The housing market still remains a fragile element of the economy, Assistant Treasury Secretary Mary Miller said, outlining the government's myriad efforts to get the industry back on its feet.
Miller spoke at the Women in Housing Finance annual dinner Thursday night, highlighting the administration's programs to pull housing out of its multiyear malaise.
Included in the effort: A working group of members from the Federal Housing Finance Agency and the Federal Housing Administration to consider changes to pricing and other standards at Fannie Mae, Freddie Mac, and the FHA, with the objective of reducing their market share over time.
"Treasury has created new programs to better address current challenges, like the $7.6 billion Hardest Hit Fund, which allows state housing finance agencies in our nation’s hardest hit housing markets to design locally targeted foreclosure prevention programs," Miller said.
She oversees federal borrowing at the Treasury, which includes managing the U.S. national debt. Miller also advises Treasury Secretary Timothy Geithner on the effect of federal policy and regulation on financial markets, including the administration’s plan for housing finance reform.
More than 4.5 million mortgage modifications were started between April 2009 and April 2011, including more than 1.5 million trial modification starts through the administration’s Home Affordable Modification Program.
Still, home prices have dropped more than 30% from their 2006 peak, housing starts are one-third the rate prior to 2005 and 3.5 million existing homes are on the market with another 3.8 million units in the shadow inventory. Foreclosures remain high and one in four homeowners is underwater, owing more than their homes are worth.
More recently, Treasury issued a program directive for the largest mortgage servicers participating in the Making Home Affordable Program that requires them to assign homeowners applying for assistance a single point of contact to improve servicer accountability and efficiency. FHFA has helped, directing Fannie Mae and Freddie Mac to align servicing guidelines.
"But the current government presence in the market — with over 90% of new mortgages backed by the government — is neither sustainable nor desirable for the long term," Miller said. "We also recognize the necessary balance that exists between moving swiftly to reduce the government’s footprint in the market and ensuring that any actions do not disrupt the still fragile housing market."

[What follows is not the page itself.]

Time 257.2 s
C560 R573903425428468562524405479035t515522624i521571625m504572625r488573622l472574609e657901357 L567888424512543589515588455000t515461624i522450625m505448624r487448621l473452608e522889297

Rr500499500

Treasury is also taking steps to gradually wind down its agency-guaranteed mortgage-backed securities portfolio acquired during the financial crisis. The Treasury held nearly $200 billion MBS at one point, and began shedding these assets in March.
Miller suggested reform of Fannie and Freddie may not take as long as the five to 10 years that others have suggested, noting she hopes to get legislation passed within two years.